[D] Having trouble with Deep Q-learning on the OpenAI Gym Lunar Lander.
A few months ago I spent some time trying to learn deep reinforcement learning, and became obsessed with the OpenAI Gym Lunar Lander environment. I ended up doing KNN on memory (as in, “memory replay”), and I got some intelligent behavior out of the lander, but it was far from perfect (and yes, I know KNN is not “deep learning”, but I used what I understood). Recently I took another shot at it using deep Q-learning with neural networks, but I’m having even less success than before.
I wanted to ask about, what I believe to be, a major contributor to my difficulties.
In Deep Q-Learning you have a neural networks that will be used to approximate
Q(s, a) which is the value of action
a in state
s, or rather, the value you can expect to obtain in the long run after taking action
a in state
s. We can also say that the value of a state is
V(s) = Q(s, maximizing_a), meaning the value of a state is the value of choosing the optimal action in that state.
As far as I understand, deep Q-learning revolves around the
Q(s, a) = r + V(s') equation, meaning the long term expected value of a state and action are simply the immediate reward, plus the expected value of the next state. In deep Q-learning you basically turn this equation into training data and train your neural network on it.
My problem is that
Q predicts action values like this:
Float32[-32.5629, -32.8037, -32.6016, -32.5938] (There are 4 possible actions at each step in the lunar lander environment.)
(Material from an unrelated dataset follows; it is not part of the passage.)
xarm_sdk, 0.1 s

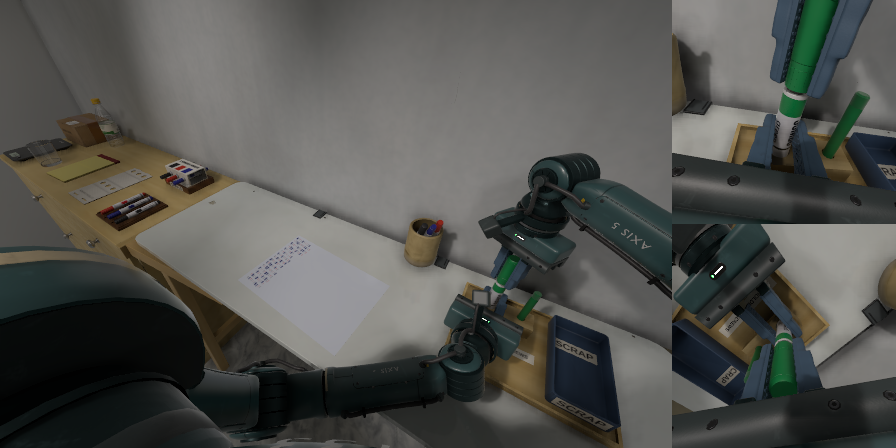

Q seems to understand [correctly] that it really doesn’t matter much what I do for a single step in the lander environment. A single action barely changes the situation at all, so the expected values of all actions are very very close. I don’t think my neural network is able to make such a subtle distinction between which action is best, because any single action has a very very small effect. This is especially troublesome because, again,
Q is correct, there really isn’t much difference between the actions at a single step, so I can’t just “fix”
Q, because it’s already working, but it will never be 100% correct since it’s just a function approximator.
So what do I do? Do I throw more parameters at it? Do I train it another way? Any suggestions?